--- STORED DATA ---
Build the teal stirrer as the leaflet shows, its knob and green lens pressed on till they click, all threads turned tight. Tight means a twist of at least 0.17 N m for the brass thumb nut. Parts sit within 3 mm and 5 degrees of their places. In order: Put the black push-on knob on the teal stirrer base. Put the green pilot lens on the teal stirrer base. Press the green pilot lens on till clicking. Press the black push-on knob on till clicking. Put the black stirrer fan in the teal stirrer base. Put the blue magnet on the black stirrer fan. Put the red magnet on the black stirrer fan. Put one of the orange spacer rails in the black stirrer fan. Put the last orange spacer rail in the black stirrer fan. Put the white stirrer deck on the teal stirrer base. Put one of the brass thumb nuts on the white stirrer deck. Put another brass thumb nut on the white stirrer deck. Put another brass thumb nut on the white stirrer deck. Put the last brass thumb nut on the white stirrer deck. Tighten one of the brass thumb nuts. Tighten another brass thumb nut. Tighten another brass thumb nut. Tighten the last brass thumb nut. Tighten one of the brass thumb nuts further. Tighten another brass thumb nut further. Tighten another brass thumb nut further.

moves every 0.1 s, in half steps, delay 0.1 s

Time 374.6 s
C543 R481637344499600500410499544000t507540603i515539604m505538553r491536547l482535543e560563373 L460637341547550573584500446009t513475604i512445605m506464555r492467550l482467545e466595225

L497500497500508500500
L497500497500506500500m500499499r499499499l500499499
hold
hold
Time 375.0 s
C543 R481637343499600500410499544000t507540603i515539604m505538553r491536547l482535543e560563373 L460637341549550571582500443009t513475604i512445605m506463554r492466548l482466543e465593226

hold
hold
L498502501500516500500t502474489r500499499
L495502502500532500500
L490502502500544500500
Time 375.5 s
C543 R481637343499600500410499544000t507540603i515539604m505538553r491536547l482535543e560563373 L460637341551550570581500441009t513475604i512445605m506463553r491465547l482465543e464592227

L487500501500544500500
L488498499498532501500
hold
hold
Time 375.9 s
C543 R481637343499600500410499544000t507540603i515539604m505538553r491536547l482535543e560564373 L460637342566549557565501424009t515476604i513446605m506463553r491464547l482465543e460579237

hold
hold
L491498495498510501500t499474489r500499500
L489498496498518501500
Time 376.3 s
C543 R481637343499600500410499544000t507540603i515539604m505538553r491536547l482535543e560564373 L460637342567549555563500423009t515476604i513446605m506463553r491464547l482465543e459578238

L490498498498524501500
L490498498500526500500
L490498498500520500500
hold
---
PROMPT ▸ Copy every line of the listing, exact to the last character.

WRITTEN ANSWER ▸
Build the teal stirrer as the leaflet shows, its knob and green lens pressed on till they click, all threads turned tight. Tight means a twist of at least 0.17 N m for the brass thumb nut. Parts sit within 3 mm and 5 degrees of their places. In order: Put the black push-on knob on the teal stirrer base. Put the green pilot lens on the teal stirrer base. Press the green pilot lens on till clicking. Press the black push-on knob on till clicking. Put the black stirrer fan in the teal stirrer base. Put the blue magnet on the black stirrer fan. Put the red magnet on the black stirrer fan. Put one of the orange spacer rails in the black stirrer fan. Put the last orange spacer rail in the black stirrer fan. Put the white stirrer deck on the teal stirrer base. Put one of the brass thumb nuts on the white stirrer deck. Put another brass thumb nut on the white stirrer deck. Put another brass thumb nut on the white stirrer deck. Put the last brass thumb nut on the white stirrer deck. Tighten one of the brass thumb nuts. Tighten another brass thumb nut. Tighten another brass thumb nut. Tighten the last brass thumb nut. Tighten one of the brass thumb nuts further. Tighten another brass thumb nut further. Tighten another brass thumb nut further.

moves every 0.1 s, in half steps, delay 0.1 s

Time 374.6 s
C543 R481637344499600500410499544000t507540603i515539604m505538553r491536547l482535543e560563373 L460637341547550573584500446009t513475604i512445605m506464555r492467550l482467545e466595225

L497500497500508500500
L497500497500506500500m500499499r499499499l500499499
hold
hold
Time 375.0 s
C543 R481637343499600500410499544000t507540603i515539604m505538553r491536547l482535543e560563373 L460637341549550571582500443009t513475604i512445605m506463554r492466548l482466543e465593226

hold
hold
L498502501500516500500t502474489r500499499
L495502502500532500500
L490502502500544500500
Time 375.5 s
C543 R481637343499600500410499544000t507540603i515539604m505538553r491536547l482535543e560563373 L460637341551550570581500441009t513475604i512445605m506463553r491465547l482465543e464592227

L487500501500544500500
L488498499498532501500
hold
hold
Time 375.9 s
C543 R481637343499600500410499544000t507540603i515539604m505538553r491536547l482535543e560564373 L460637342566549557565501424009t515476604i513446605m506463553r491464547l482465543e460579237

hold
hold
L491498495498510501500t499474489r500499500
L489498496498518501500
Time 376.3 s
C543 R481637343499600500410499544000t507540603i515539604m505538553r491536547l482535543e560564373 L460637342567549555563500423009t515476604i513446605m506463553r491464547l482465543e459578238

L490498498498524501500
L490498498500526500500
L490498498500520500500
hold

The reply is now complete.